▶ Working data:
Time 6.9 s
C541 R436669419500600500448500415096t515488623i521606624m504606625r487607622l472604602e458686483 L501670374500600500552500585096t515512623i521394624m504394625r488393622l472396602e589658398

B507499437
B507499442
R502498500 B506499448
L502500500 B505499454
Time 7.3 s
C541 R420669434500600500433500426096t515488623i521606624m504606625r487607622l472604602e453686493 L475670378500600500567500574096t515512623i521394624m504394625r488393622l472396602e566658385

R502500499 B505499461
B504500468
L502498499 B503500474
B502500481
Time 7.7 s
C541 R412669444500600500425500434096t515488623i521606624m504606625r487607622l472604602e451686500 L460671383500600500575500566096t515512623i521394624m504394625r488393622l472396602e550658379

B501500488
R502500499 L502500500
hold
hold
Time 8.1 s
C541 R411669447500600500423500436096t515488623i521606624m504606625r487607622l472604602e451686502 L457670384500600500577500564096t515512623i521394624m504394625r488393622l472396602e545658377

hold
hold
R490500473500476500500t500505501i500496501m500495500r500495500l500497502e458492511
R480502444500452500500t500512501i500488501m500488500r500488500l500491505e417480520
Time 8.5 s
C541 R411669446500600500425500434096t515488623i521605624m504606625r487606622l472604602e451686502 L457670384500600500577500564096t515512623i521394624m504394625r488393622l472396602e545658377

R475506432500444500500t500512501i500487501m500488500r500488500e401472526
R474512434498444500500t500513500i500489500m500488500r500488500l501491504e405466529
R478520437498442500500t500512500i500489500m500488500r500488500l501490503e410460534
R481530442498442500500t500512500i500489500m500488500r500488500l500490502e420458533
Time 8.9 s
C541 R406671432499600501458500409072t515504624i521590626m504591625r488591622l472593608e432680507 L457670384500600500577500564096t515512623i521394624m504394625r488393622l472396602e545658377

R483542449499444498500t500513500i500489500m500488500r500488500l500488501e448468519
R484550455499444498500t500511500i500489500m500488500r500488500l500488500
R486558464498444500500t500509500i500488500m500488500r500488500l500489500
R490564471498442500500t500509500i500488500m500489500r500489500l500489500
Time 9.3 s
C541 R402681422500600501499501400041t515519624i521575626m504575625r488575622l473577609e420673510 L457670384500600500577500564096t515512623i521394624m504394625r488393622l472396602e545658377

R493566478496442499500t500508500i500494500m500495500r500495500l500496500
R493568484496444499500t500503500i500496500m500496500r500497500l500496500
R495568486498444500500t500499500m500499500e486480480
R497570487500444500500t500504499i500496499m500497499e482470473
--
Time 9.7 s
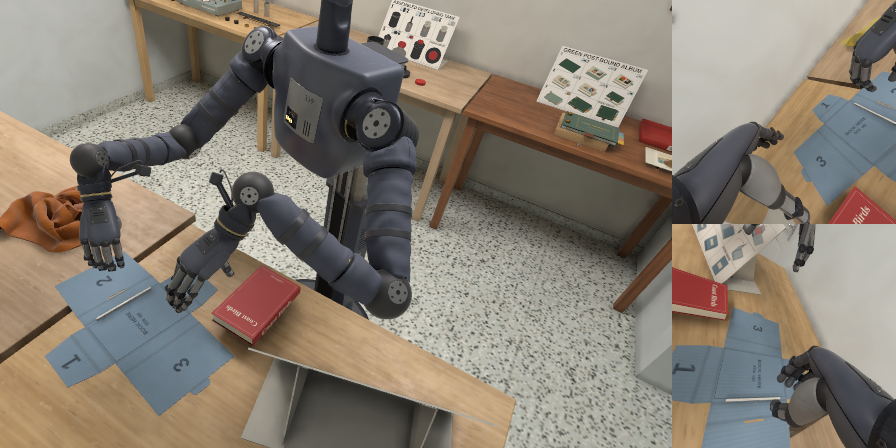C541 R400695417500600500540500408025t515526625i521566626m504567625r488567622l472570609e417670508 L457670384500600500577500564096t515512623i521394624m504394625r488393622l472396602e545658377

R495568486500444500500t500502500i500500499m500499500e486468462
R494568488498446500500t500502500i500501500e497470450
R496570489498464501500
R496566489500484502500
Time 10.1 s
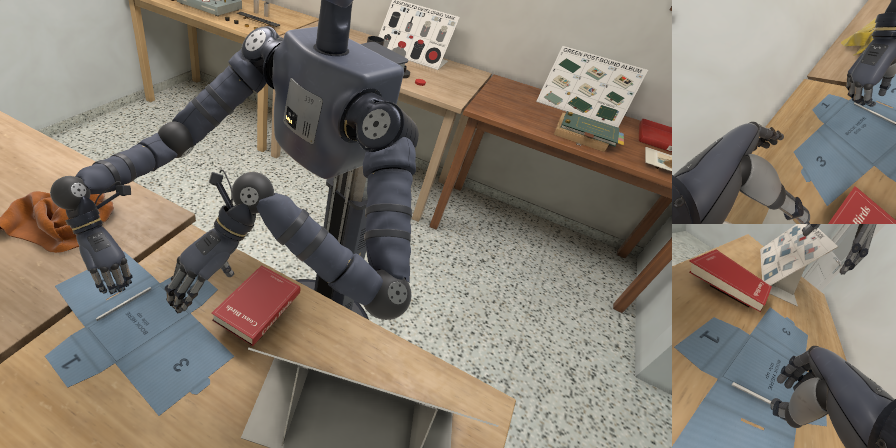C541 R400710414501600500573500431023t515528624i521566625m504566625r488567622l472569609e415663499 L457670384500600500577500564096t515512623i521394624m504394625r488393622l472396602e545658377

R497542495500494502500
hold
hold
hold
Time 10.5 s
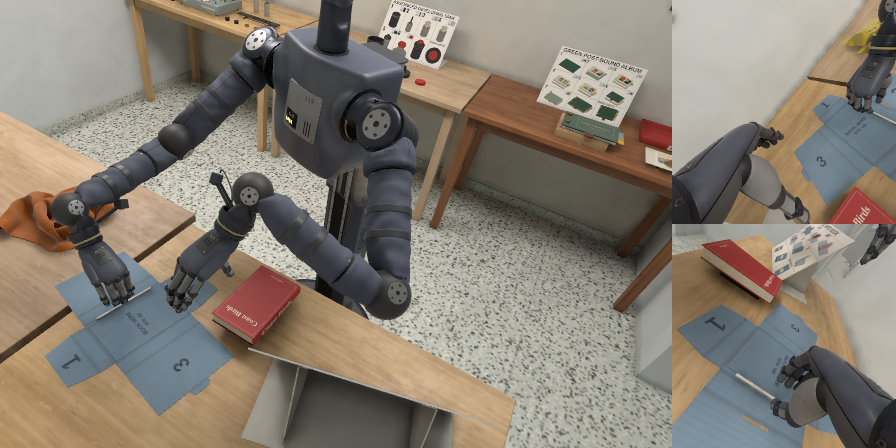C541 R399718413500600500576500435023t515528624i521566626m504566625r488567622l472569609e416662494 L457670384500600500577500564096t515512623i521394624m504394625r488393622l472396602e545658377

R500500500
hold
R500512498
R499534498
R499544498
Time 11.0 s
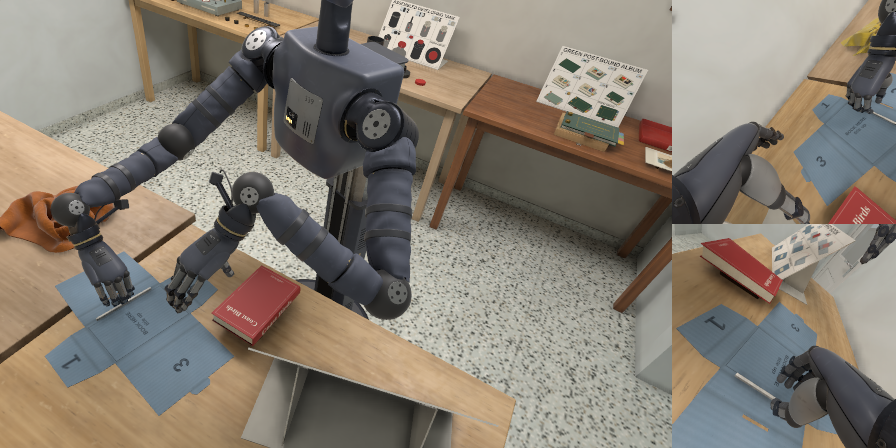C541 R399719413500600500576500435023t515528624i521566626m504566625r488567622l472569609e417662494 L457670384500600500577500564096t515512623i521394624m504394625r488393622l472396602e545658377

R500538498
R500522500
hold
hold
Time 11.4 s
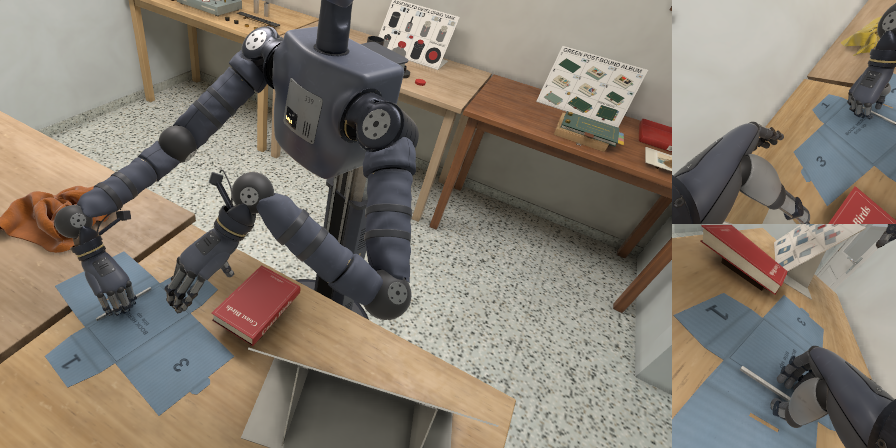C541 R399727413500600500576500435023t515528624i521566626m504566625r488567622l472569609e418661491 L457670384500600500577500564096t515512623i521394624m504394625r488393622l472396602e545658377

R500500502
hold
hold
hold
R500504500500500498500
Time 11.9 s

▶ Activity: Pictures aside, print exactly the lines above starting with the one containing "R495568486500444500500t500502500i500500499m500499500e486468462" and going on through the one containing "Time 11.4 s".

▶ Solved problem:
R495568486500444500500t500502500i500500499m500499500e486468462
R494568488498446500500t500502500i500501500e497470450
R496570489498464501500
R496566489500484502500
Time 10.1 s
C541 R400710414501600500573500431023t515528624i521566625m504566625r488567622l472569609e415663499 L457670384500600500577500564096t515512623i521394624m504394625r488393622l472396602e545658377

R497542495500494502500
hold
hold
hold
Time 10.5 s
C541 R399718413500600500576500435023t515528624i521566626m504566625r488567622l472569609e416662494 L457670384500600500577500564096t515512623i521394624m504394625r488393622l472396602e545658377

R500500500
hold
R500512498
R499534498
R499544498
Time 11.0 s
C541 R399719413500600500576500435023t515528624i521566626m504566625r488567622l472569609e417662494 L457670384500600500577500564096t515512623i521394624m504394625r488393622l472396602e545658377

R500538498
R500522500
hold
hold
Time 11.4 s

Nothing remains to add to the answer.